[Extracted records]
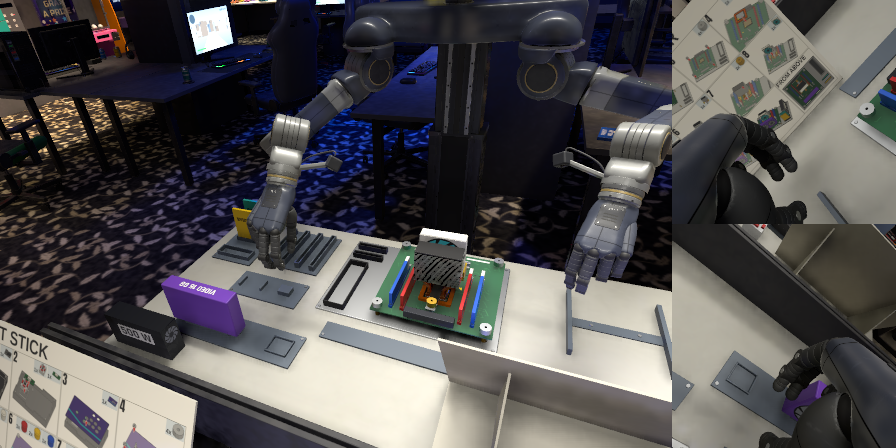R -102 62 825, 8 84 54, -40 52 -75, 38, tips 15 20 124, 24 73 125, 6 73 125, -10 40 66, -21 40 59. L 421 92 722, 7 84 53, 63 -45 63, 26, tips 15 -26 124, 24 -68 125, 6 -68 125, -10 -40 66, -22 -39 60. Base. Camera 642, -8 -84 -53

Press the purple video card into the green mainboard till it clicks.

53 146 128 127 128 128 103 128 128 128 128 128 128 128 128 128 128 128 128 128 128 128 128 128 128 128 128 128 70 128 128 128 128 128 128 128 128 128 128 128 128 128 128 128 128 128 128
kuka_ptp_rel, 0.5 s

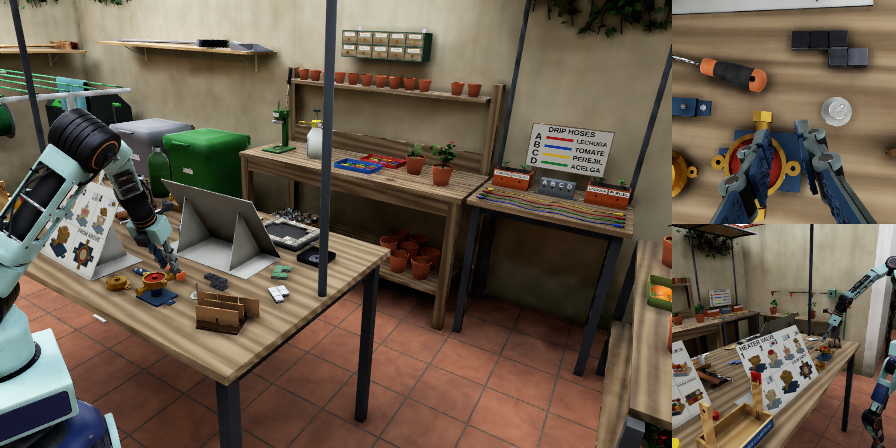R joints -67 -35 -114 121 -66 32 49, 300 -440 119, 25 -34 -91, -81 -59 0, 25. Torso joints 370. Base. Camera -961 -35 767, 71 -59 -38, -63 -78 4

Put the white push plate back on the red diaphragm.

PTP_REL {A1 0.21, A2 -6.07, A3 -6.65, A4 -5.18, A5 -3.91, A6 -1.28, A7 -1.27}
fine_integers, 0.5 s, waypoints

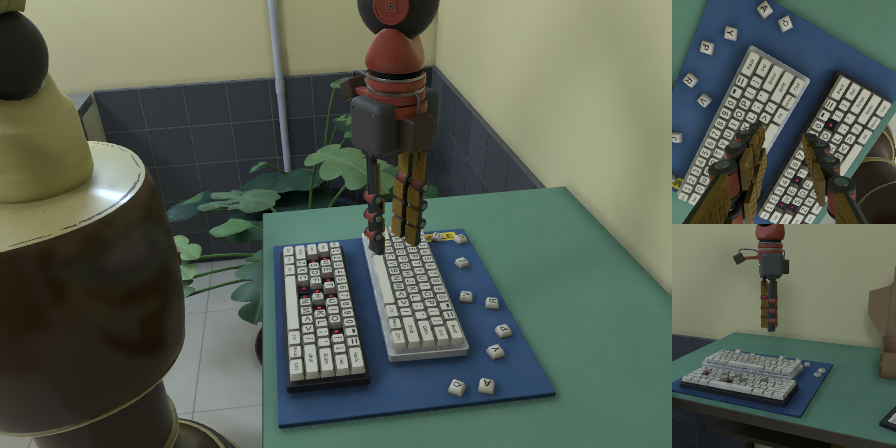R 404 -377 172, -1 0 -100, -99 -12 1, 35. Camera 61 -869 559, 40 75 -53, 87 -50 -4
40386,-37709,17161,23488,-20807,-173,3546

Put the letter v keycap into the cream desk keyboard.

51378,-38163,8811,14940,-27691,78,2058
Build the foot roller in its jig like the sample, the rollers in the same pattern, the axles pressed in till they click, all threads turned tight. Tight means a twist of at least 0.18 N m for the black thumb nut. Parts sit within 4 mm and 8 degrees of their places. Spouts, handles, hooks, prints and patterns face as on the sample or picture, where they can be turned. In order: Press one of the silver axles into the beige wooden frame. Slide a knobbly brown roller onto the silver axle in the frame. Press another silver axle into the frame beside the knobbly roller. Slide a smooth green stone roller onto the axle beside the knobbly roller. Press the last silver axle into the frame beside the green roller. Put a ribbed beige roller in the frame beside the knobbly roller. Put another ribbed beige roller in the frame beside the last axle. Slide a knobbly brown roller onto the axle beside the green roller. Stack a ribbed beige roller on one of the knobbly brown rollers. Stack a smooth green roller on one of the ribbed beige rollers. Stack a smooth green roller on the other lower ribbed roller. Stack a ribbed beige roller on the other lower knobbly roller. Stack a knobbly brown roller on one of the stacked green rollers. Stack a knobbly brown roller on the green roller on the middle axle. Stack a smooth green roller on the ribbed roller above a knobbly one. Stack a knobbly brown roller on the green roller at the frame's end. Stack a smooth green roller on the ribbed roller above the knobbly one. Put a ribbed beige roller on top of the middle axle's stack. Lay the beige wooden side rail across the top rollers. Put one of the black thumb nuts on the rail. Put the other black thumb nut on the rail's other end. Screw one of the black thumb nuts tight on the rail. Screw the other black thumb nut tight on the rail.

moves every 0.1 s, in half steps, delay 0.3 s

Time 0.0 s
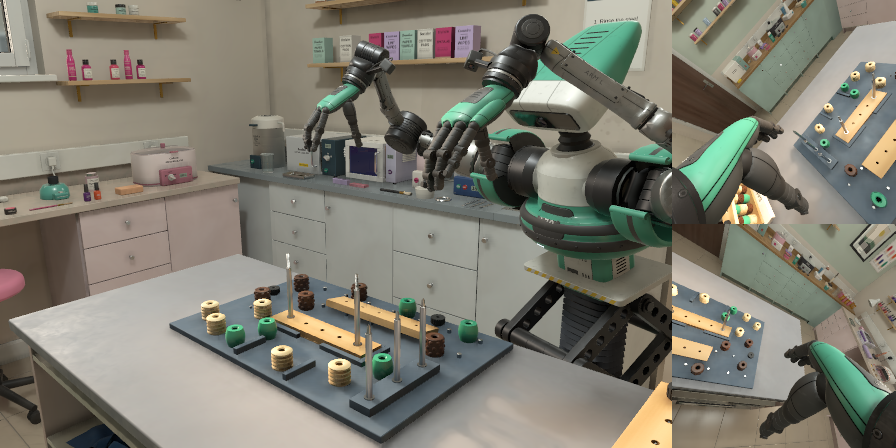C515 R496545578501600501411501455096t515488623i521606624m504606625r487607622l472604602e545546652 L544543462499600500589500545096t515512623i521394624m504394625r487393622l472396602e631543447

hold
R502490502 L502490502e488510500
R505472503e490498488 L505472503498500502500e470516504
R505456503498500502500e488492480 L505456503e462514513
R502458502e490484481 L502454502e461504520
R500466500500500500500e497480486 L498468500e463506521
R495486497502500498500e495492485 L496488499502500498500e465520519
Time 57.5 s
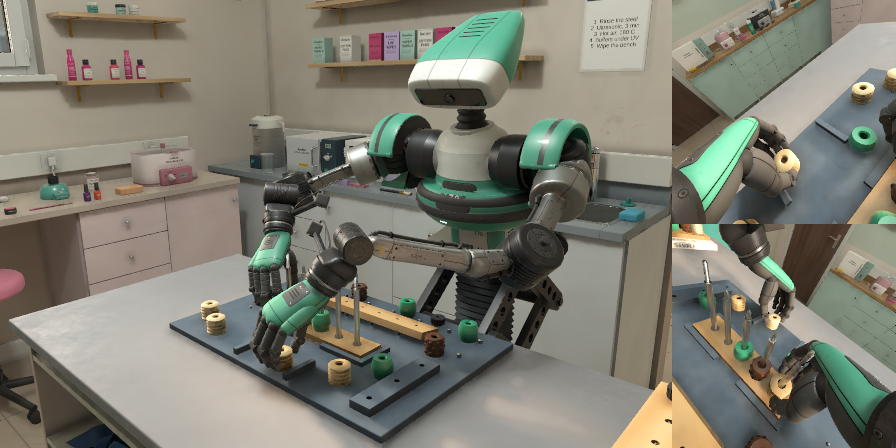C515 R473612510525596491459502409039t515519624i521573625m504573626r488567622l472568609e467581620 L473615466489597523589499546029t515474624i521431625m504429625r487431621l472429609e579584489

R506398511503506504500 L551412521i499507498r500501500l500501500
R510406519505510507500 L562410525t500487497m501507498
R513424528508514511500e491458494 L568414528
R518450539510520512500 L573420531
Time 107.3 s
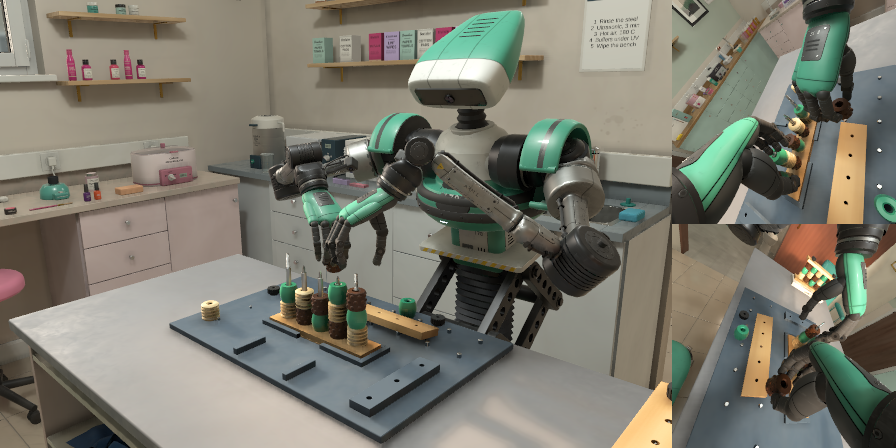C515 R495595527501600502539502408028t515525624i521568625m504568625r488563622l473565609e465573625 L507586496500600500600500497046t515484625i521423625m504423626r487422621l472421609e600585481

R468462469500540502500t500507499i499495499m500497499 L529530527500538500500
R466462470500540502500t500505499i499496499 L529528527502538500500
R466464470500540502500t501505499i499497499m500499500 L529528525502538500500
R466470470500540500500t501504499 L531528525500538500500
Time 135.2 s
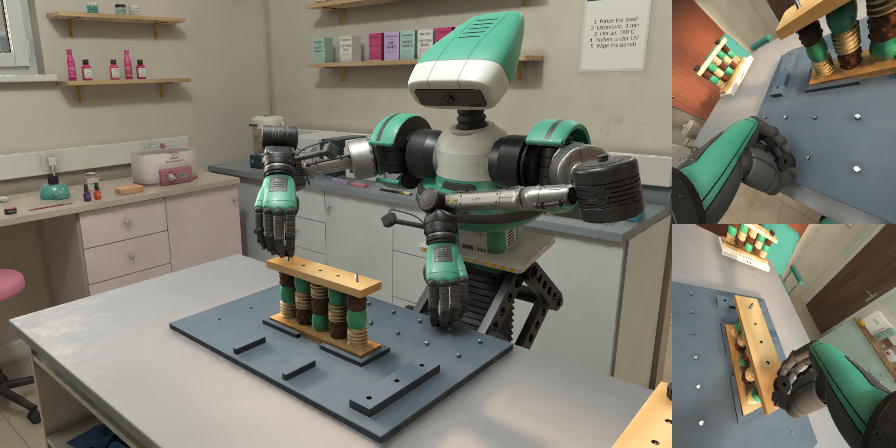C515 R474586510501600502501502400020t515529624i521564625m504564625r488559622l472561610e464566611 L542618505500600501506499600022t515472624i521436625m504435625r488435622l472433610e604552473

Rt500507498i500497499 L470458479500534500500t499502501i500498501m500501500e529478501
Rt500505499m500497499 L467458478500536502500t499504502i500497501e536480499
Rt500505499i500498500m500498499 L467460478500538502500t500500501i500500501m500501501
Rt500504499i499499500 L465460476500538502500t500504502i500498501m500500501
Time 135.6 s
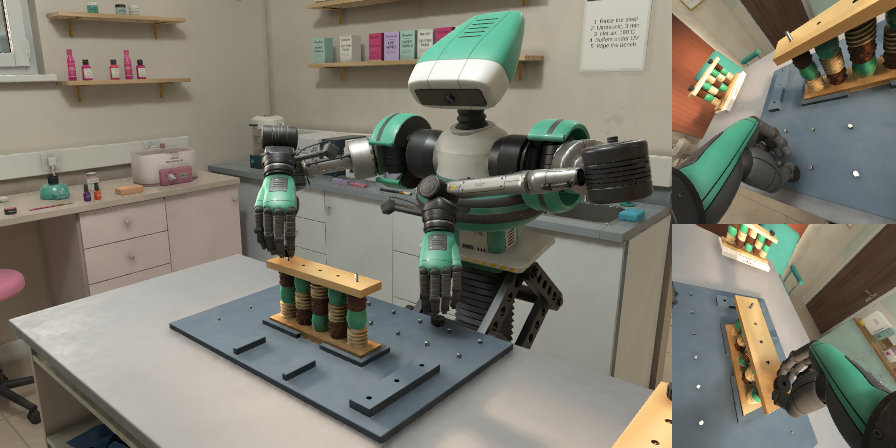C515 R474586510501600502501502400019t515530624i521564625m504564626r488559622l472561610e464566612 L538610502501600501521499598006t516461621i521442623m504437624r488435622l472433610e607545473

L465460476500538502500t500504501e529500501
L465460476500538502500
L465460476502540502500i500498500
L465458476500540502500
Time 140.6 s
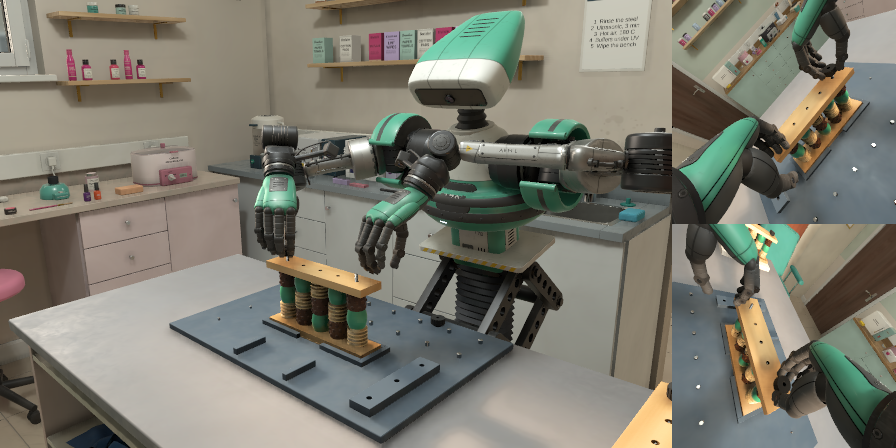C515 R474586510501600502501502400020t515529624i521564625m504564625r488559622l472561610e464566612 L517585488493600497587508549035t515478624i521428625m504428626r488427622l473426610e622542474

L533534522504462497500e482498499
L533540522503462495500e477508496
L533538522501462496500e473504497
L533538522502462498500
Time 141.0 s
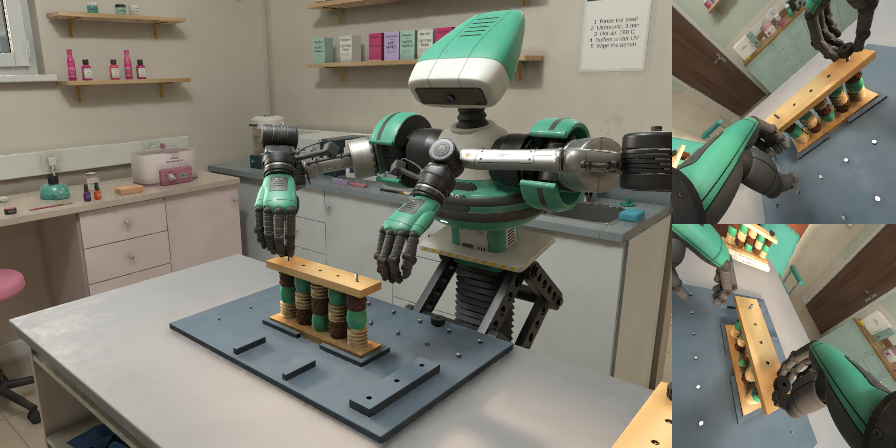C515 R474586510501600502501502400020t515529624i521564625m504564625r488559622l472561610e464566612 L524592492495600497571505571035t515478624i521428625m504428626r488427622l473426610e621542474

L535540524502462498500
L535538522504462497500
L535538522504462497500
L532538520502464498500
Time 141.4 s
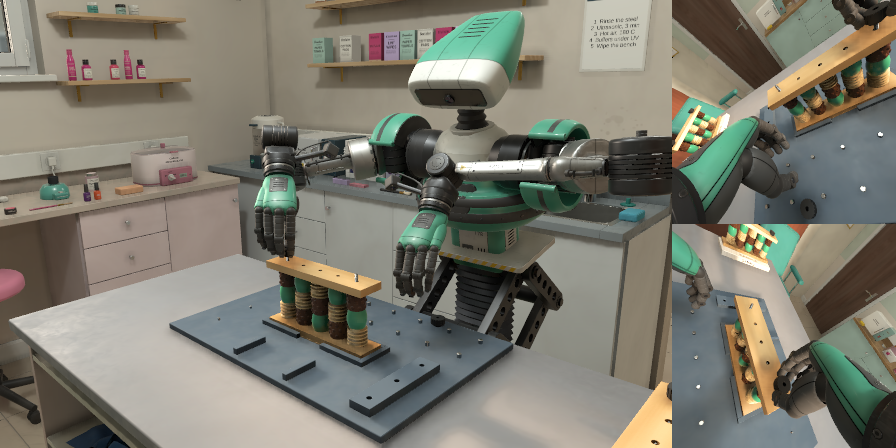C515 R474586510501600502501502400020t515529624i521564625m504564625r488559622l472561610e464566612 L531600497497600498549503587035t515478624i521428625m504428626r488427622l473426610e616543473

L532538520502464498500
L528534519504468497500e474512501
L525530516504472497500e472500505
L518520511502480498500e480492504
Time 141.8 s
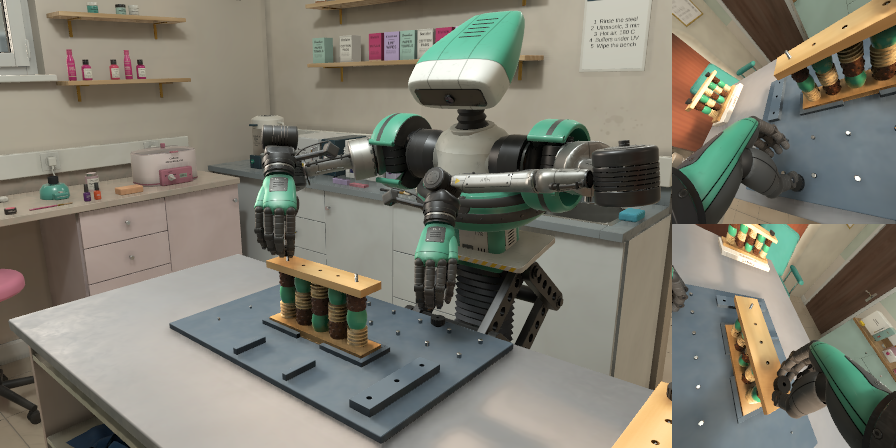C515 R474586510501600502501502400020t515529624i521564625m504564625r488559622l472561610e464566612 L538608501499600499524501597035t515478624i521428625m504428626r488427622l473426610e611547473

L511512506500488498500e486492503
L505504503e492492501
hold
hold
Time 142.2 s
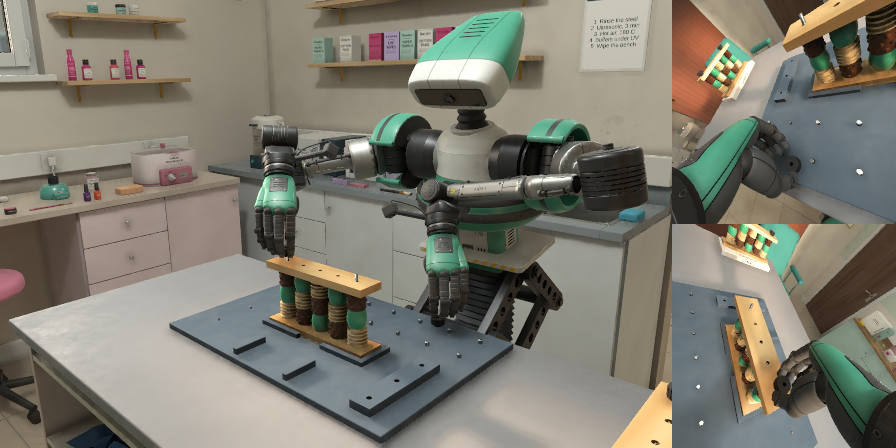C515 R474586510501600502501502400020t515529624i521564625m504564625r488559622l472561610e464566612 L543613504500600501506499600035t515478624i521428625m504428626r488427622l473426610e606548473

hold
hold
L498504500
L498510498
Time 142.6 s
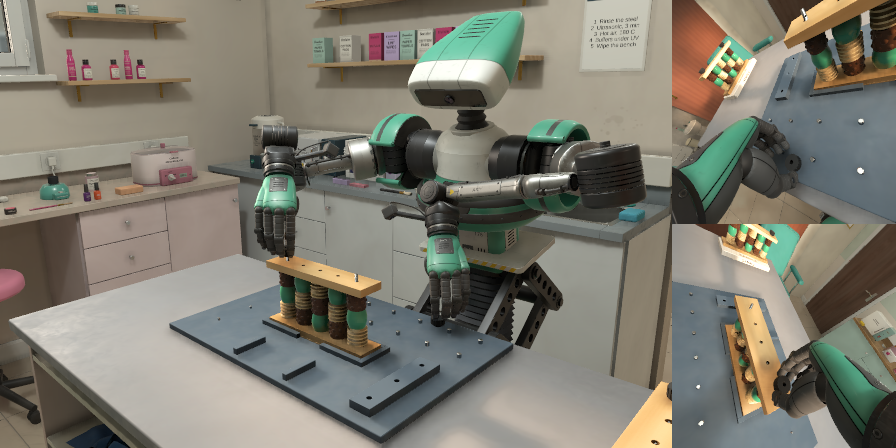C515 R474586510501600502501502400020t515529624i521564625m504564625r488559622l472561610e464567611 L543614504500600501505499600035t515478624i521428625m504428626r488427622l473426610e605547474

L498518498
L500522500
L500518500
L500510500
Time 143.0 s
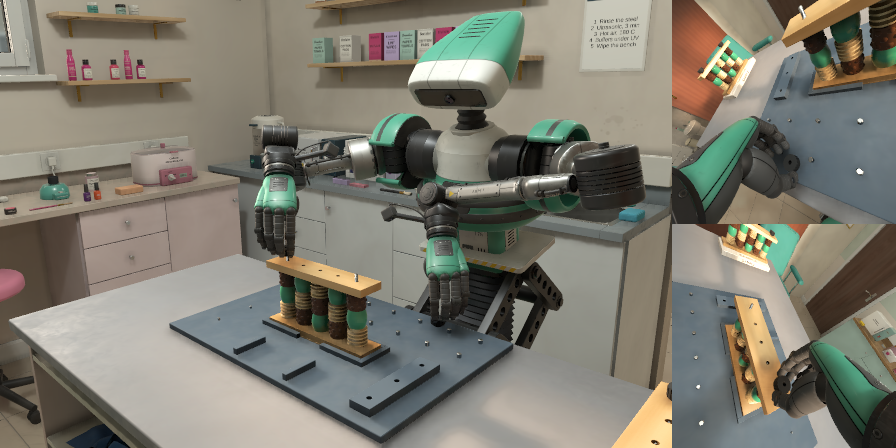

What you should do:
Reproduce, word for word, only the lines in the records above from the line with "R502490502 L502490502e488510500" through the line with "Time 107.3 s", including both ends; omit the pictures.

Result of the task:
R502490502 L502490502e488510500
R505472503e490498488 L505472503498500502500e470516504
R505456503498500502500e488492480 L505456503e462514513
R502458502e490484481 L502454502e461504520
R500466500500500500500e497480486 L498468500e463506521
R495486497502500498500e495492485 L496488499502500498500e465520519
Time 57.5 s
C515 R473612510525596491459502409039t515519624i521573625m504573626r488567622l472568609e467581620 L473615466489597523589499546029t515474624i521431625m504429625r487431621l472429609e579584489

R506398511503506504500 L551412521i499507498r500501500l500501500
R510406519505510507500 L562410525t500487497m501507498
R513424528508514511500e491458494 L568414528
R518450539510520512500 L573420531
Time 107.3 s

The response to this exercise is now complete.